Hellan's mouth gradually pulls into a line, but she says nothing of the things that spark Desmond's ire, when she could so easily inflame it further. "I can see about the Citadel," she says, slow and low, considering and confident — almost to the point of reassuring. Almost. Not quite.

Desmond closes his eyes, just for a moment, sagging his chin forward. "I would owe you a favor. A much larger'n than the one you still owe me. If you'll help." He glances sideways at the woman, measuring her, head tilting a bit. "You think I sucked cock to get knighted?"

Just as Hellan is about to respond to such things as favours and her potential help, Desmond asks his question, and she looks at him though he's leaking his brains out his ear, pressing her dark brows down and grimacing. "It can't say it crossed my mind," she says — bitterly, for now it has. Not every scrap of gossip makes its way to her knowledge. "Metaphorically, now that is a possibility," she adds offhandedly, turning from his gaze to take another drink.

Desmond flinches faintly and nods. "I needed to hear it from someone who hated me," he says quietly. "They're all saying it. Men I never met, they're saying it. Like I never stood in front of that mob. It's like I never accomplished nothing myself." For a moment, the self-pity has full reign, but then he tamps it down, straightens. "So you'll help me, then?"

She lets him talk and pity himself without interruption and she doesn't say a thing about it afterward.

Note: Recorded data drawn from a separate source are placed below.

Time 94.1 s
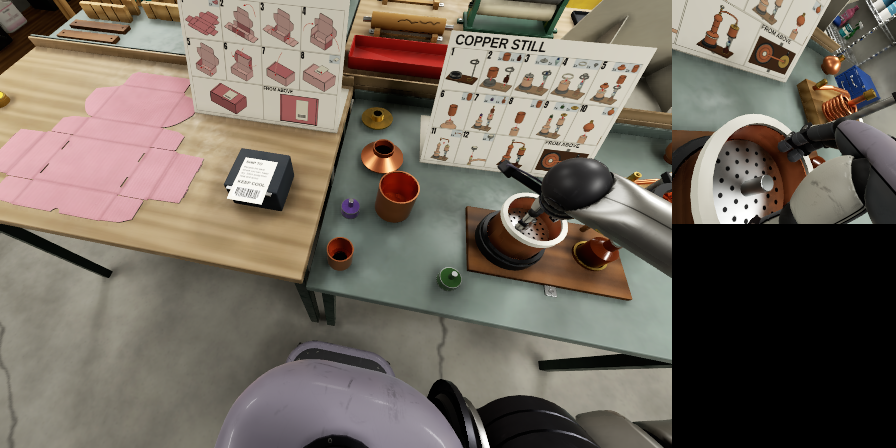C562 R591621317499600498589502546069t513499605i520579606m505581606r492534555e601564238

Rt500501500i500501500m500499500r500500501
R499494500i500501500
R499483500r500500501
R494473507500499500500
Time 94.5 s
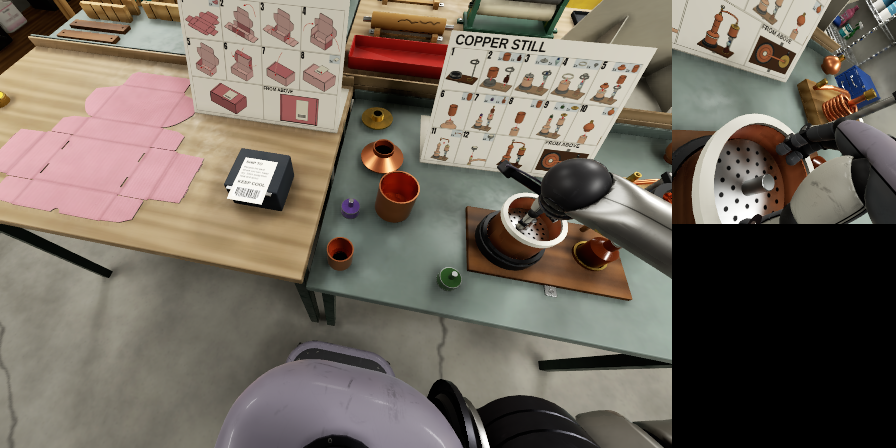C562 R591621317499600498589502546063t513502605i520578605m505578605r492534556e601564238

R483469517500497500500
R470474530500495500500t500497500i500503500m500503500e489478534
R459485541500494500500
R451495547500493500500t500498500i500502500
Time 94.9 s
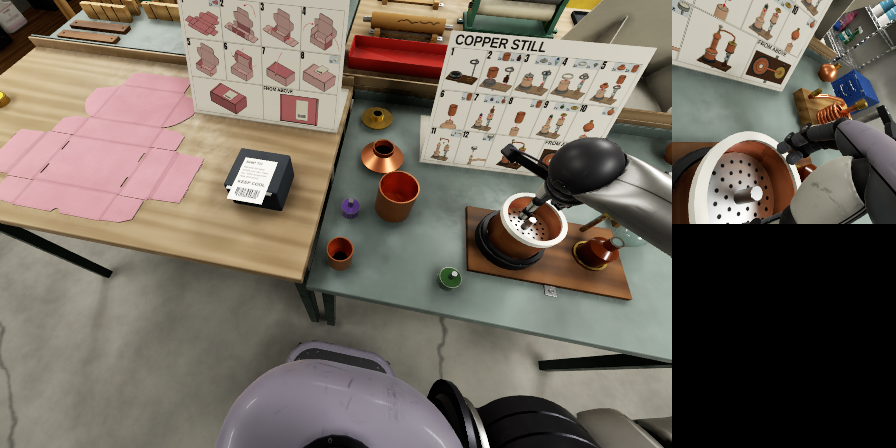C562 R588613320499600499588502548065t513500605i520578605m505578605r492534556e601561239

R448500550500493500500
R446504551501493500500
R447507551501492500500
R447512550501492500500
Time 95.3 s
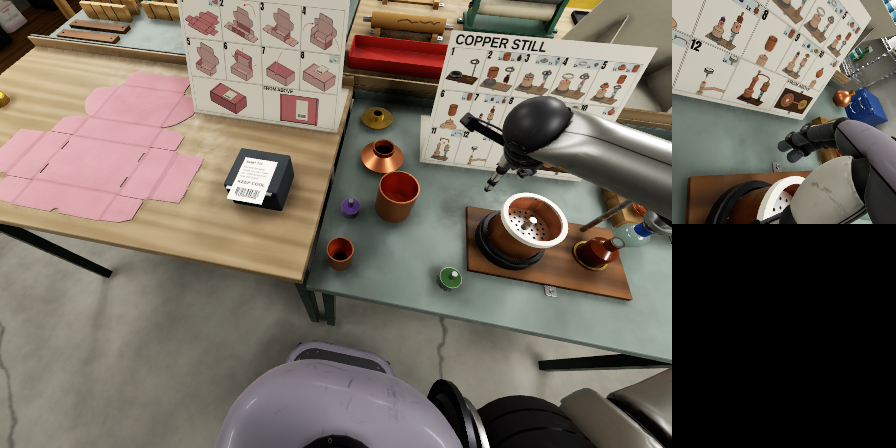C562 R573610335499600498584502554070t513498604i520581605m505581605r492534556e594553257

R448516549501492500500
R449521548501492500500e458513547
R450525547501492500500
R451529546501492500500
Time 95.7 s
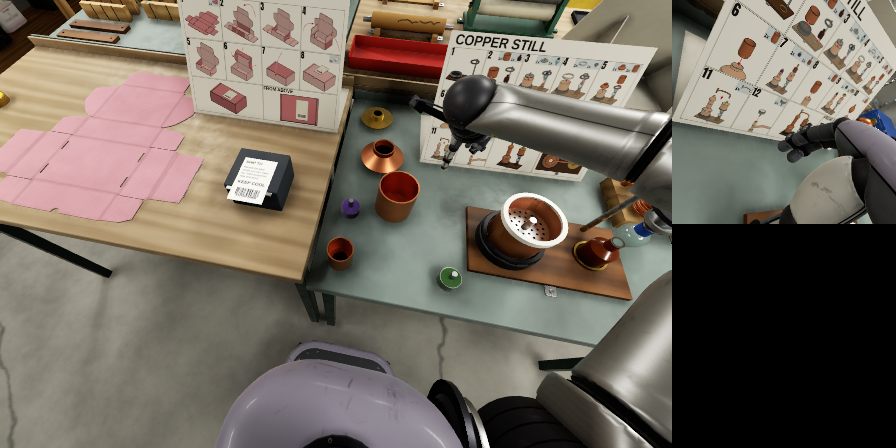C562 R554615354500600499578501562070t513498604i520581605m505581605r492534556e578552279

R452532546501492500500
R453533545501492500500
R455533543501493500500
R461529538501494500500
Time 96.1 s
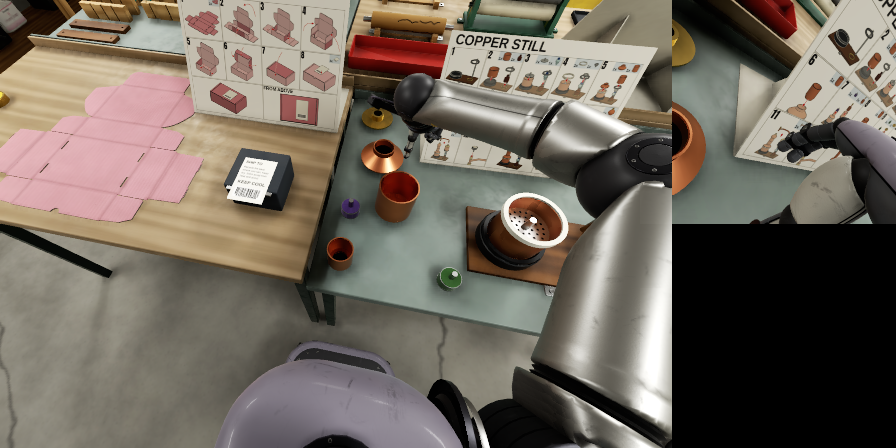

Hellan's own opinions stir in her eyes, a bit of dark in the ice, but she does not bother to speak them."If there's something to be found." It is not the most ringing of endorsements, but she nods her head slowly: it's an agreement.

Desmond rises to his feet, then. "Then I'll be looking for you, Lady. If there's anything you need of me, ask it. So far's I'm concerned, I'm in your debt." He drowns the rest of the strong brown ale from his tankard, setting it down atop the table. "And thank you for the hospitality. And the rest."

"Don't start thinking me too generous," Hellan retorts. A vague flicker of a smirk exists at one side of her mouth; a joke, perhaps, a reference to her similar words the last day she met when she was rather less generous than today, in fact. If she remembers it at all.

As he makes his way out the door, Desmond can be heard laughing. "I shall never make that mistake," he throws over his shoulder.